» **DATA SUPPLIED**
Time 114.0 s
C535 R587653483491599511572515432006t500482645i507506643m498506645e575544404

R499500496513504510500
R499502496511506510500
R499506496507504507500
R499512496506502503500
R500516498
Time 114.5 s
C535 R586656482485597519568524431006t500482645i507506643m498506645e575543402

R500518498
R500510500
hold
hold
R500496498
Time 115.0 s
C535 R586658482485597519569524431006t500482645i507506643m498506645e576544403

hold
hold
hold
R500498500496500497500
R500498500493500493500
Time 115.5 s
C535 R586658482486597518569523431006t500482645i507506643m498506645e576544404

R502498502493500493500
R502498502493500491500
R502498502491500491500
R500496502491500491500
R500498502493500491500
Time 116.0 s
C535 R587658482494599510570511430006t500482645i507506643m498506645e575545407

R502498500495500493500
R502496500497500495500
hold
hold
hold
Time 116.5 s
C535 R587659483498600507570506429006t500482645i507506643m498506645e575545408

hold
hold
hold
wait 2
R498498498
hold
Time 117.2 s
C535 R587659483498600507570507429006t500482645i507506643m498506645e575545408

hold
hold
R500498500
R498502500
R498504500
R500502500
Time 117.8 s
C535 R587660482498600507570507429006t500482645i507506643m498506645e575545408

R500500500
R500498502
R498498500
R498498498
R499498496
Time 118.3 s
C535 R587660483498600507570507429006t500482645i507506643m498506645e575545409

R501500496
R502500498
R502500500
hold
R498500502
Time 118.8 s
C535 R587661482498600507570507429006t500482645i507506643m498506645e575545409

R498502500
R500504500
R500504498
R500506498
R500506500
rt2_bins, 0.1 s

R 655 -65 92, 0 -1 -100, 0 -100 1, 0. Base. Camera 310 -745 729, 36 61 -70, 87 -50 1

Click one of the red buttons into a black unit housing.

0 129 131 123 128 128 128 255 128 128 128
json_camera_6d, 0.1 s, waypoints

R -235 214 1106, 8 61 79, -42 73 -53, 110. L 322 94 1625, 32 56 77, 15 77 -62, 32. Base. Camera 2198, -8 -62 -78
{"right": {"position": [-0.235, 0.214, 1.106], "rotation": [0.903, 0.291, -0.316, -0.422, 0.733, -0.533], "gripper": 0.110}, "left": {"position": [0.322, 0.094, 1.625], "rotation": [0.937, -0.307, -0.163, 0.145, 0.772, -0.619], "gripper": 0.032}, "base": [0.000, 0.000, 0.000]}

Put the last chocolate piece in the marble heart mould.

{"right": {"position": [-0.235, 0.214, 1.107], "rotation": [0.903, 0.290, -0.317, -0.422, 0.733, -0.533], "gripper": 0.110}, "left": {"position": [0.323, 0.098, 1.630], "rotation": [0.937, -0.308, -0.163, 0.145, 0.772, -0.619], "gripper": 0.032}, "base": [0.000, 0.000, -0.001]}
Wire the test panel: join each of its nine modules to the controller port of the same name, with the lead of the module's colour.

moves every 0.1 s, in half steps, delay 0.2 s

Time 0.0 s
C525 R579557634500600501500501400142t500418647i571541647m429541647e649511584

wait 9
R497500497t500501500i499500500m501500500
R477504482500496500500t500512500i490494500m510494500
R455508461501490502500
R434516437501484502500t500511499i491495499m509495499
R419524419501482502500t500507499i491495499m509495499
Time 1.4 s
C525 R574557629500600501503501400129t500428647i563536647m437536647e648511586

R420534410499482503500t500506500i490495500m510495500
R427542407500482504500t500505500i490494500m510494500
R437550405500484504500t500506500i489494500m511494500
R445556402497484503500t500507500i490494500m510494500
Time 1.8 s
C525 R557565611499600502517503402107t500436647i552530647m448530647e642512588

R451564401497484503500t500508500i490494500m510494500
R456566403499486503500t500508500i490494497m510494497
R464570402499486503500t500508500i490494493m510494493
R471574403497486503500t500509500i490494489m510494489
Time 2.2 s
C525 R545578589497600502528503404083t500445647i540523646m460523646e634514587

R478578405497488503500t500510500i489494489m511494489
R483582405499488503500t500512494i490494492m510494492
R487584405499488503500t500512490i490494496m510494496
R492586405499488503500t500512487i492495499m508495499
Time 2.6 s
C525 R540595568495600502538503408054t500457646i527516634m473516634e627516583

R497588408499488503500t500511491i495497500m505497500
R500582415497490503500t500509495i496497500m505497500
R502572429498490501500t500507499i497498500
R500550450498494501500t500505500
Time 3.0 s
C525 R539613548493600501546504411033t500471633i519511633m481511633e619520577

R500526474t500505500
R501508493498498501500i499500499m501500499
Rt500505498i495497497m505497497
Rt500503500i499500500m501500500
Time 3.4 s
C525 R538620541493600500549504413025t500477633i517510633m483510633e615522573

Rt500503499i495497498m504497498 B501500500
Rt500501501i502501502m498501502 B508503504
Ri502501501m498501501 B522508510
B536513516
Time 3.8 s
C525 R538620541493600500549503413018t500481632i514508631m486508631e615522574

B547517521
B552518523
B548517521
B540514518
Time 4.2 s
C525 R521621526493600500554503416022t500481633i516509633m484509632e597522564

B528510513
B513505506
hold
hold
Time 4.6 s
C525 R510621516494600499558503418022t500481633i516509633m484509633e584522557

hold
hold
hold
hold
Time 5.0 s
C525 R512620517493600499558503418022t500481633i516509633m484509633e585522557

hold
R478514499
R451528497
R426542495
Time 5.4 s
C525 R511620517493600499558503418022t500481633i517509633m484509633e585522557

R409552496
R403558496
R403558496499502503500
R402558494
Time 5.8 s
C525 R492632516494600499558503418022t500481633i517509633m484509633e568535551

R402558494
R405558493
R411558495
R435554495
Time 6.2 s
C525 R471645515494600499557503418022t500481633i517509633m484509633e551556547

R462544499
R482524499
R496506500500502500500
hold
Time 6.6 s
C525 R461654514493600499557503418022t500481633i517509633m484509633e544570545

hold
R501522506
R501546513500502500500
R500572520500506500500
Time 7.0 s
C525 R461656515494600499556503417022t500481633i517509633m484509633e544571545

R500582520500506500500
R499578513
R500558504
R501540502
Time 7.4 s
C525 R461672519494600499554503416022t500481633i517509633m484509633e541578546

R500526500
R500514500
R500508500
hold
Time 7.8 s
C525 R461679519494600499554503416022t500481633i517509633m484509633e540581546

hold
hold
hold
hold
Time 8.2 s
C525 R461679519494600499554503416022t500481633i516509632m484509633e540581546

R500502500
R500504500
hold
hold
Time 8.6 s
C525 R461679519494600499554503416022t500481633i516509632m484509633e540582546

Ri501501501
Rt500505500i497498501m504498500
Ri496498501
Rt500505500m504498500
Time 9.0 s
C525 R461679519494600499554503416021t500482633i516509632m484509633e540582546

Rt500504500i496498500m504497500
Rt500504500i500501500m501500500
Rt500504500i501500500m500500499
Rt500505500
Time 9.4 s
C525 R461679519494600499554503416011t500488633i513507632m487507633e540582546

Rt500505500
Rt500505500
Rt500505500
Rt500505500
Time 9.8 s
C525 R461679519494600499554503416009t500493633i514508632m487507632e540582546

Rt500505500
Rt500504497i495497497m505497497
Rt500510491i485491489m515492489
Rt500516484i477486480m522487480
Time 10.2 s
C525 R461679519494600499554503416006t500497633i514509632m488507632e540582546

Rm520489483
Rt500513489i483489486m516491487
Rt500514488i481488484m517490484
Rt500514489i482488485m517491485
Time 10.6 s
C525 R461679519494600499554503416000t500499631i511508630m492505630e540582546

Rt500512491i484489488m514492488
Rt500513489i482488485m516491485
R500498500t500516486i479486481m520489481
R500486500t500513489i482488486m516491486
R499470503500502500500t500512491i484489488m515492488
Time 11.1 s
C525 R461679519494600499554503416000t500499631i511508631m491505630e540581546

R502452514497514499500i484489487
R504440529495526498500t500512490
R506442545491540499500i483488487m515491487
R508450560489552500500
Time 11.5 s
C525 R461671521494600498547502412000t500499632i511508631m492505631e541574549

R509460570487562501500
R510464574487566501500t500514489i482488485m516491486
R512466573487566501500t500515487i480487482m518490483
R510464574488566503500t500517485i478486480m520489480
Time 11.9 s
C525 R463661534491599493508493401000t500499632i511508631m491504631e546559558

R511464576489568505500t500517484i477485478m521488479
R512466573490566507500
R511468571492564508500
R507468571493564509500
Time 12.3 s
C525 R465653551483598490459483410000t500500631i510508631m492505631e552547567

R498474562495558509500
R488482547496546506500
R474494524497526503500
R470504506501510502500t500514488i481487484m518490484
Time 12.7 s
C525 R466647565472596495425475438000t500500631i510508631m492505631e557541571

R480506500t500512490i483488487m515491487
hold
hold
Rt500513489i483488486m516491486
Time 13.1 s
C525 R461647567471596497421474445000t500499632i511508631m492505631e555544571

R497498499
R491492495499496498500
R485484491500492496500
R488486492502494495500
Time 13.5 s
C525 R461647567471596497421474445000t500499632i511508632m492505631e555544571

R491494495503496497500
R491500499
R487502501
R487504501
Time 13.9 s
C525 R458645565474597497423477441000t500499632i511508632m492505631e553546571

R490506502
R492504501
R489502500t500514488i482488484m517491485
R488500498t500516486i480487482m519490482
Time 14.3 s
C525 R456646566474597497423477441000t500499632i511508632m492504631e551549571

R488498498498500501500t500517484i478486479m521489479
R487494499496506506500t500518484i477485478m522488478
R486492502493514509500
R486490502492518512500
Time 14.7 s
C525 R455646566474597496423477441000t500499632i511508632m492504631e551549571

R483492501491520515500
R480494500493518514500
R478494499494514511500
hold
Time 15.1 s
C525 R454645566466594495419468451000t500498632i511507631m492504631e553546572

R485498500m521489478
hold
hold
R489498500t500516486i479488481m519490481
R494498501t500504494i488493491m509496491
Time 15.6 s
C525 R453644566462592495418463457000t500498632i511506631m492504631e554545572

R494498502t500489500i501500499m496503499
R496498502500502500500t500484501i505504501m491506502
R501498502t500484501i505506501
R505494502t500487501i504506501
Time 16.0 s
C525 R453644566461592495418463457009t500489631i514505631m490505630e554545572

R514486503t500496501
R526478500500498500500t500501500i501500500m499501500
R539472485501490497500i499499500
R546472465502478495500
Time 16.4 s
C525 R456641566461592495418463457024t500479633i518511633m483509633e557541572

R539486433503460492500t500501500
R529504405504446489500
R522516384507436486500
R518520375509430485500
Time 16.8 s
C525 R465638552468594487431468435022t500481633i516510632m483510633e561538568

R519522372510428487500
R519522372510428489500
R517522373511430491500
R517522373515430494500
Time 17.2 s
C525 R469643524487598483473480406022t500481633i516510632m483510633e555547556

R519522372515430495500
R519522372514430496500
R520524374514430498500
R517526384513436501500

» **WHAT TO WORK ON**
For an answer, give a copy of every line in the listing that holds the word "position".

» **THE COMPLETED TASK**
{"right": {"position": [-0.235, 0.214, 1.106], "rotation": [0.903, 0.291, -0.316, -0.422, 0.733, -0.533], "gripper": 0.110}, "left": {"position": [0.322, 0.094, 1.625], "rotation": [0.937, -0.307, -0.163, 0.145, 0.772, -0.619], "gripper": 0.032}, "base": [0.000, 0.000, 0.000]}
{"right": {"position": [-0.235, 0.214, 1.107], "rotation": [0.903, 0.290, -0.317, -0.422, 0.733, -0.533], "gripper": 0.110}, "left": {"position": [0.323, 0.098, 1.630], "rotation": [0.937, -0.308, -0.163, 0.145, 0.772, -0.619], "gripper": 0.032}, "base": [0.000, 0.000, -0.001]}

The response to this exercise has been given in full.